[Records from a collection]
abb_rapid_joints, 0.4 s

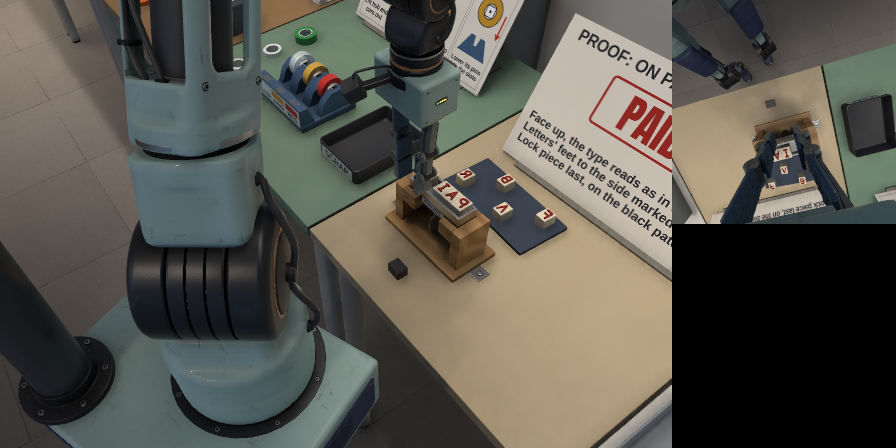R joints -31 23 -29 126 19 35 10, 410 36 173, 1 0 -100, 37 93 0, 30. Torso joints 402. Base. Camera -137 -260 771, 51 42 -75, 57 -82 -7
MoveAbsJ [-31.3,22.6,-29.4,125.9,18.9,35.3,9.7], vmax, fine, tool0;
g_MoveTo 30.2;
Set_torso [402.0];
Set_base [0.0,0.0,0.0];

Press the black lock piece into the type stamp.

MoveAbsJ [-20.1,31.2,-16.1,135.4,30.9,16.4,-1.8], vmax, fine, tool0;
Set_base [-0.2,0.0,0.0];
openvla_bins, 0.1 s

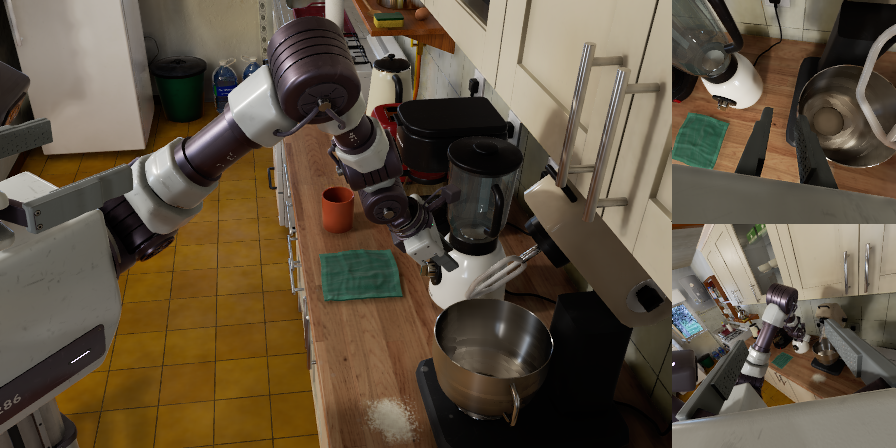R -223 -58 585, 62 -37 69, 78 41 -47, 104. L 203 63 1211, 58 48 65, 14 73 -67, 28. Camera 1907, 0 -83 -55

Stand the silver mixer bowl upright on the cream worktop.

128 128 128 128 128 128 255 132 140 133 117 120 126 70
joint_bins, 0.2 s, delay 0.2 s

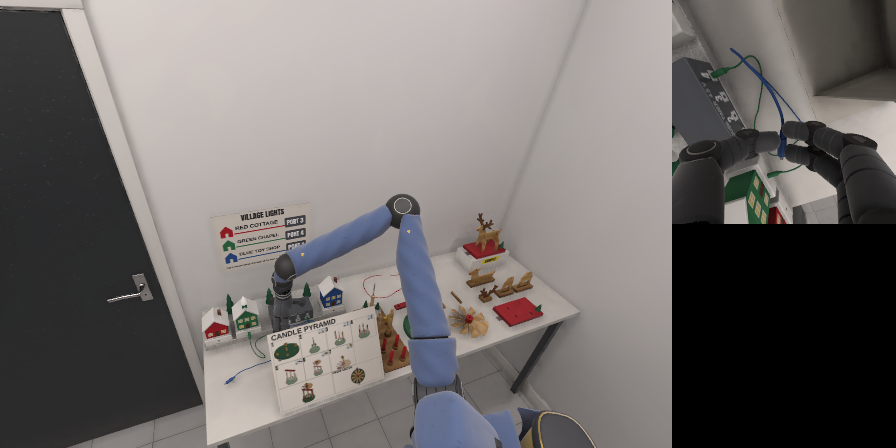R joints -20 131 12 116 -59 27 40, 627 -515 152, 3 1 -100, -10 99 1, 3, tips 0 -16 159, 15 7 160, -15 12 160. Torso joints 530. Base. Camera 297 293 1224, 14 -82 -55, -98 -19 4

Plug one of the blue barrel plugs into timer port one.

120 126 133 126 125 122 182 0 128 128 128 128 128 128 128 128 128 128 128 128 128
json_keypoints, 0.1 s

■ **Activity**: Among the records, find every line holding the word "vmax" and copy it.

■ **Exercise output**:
MoveAbsJ [-31.3,22.6,-29.4,125.9,18.9,35.3,9.7], vmax, fine, tool0;
MoveAbsJ [-20.1,31.2,-16.1,135.4,30.9,16.4,-1.8], vmax, fine, tool0;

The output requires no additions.